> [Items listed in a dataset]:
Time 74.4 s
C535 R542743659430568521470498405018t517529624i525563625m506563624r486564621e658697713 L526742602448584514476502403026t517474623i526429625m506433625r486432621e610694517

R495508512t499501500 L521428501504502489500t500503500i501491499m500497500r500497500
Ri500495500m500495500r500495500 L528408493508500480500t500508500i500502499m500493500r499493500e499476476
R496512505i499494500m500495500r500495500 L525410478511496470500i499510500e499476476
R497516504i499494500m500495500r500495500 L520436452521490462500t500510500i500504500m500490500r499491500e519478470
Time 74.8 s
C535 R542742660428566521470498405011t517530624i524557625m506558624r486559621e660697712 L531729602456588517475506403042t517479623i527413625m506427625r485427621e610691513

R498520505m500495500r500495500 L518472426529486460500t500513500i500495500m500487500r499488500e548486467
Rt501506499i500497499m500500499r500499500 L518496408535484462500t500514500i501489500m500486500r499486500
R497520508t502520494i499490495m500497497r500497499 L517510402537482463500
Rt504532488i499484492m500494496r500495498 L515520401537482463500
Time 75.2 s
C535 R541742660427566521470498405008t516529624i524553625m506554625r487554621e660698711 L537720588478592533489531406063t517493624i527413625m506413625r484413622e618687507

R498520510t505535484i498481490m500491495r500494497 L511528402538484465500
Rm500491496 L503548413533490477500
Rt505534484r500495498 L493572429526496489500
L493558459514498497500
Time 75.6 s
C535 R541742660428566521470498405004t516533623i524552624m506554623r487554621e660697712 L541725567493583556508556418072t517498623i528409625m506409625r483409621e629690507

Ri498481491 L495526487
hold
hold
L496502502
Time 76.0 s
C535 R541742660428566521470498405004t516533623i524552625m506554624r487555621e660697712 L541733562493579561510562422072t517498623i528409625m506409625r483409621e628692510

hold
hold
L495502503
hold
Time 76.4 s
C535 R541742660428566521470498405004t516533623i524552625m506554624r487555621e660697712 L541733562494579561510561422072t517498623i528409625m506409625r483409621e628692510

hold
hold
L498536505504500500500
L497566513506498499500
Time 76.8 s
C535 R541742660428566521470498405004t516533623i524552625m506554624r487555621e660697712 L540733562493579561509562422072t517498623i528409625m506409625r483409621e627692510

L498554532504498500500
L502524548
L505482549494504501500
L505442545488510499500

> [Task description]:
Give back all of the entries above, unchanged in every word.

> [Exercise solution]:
Time 74.4 s
C535 R542743659430568521470498405018t517529624i525563625m506563624r486564621e658697713 L526742602448584514476502403026t517474623i526429625m506433625r486432621e610694517

R495508512t499501500 L521428501504502489500t500503500i501491499m500497500r500497500
Ri500495500m500495500r500495500 L528408493508500480500t500508500i500502499m500493500r499493500e499476476
R496512505i499494500m500495500r500495500 L525410478511496470500i499510500e499476476
R497516504i499494500m500495500r500495500 L520436452521490462500t500510500i500504500m500490500r499491500e519478470
Time 74.8 s
C535 R542742660428566521470498405011t517530624i524557625m506558624r486559621e660697712 L531729602456588517475506403042t517479623i527413625m506427625r485427621e610691513

R498520505m500495500r500495500 L518472426529486460500t500513500i500495500m500487500r499488500e548486467
Rt501506499i500497499m500500499r500499500 L518496408535484462500t500514500i501489500m500486500r499486500
R497520508t502520494i499490495m500497497r500497499 L517510402537482463500
Rt504532488i499484492m500494496r500495498 L515520401537482463500
Time 75.2 s
C535 R541742660427566521470498405008t516529624i524553625m506554625r487554621e660698711 L537720588478592533489531406063t517493624i527413625m506413625r484413622e618687507

R498520510t505535484i498481490m500491495r500494497 L511528402538484465500
Rm500491496 L503548413533490477500
Rt505534484r500495498 L493572429526496489500
L493558459514498497500
Time 75.6 s
C535 R541742660428566521470498405004t516533623i524552624m506554623r487554621e660697712 L541725567493583556508556418072t517498623i528409625m506409625r483409621e629690507

Ri498481491 L495526487
hold
hold
L496502502
Time 76.0 s
C535 R541742660428566521470498405004t516533623i524552625m506554624r487555621e660697712 L541733562493579561510562422072t517498623i528409625m506409625r483409621e628692510

hold
hold
L495502503
hold
Time 76.4 s
C535 R541742660428566521470498405004t516533623i524552625m506554624r487555621e660697712 L541733562494579561510561422072t517498623i528409625m506409625r483409621e628692510

hold
hold
L498536505504500500500
L497566513506498499500
Time 76.8 s
C535 R541742660428566521470498405004t516533623i524552625m506554624r487555621e660697712 L540733562493579561509562422072t517498623i528409625m506409625r483409621e627692510

L498554532504498500500
L502524548
L505482549494504501500
L505442545488510499500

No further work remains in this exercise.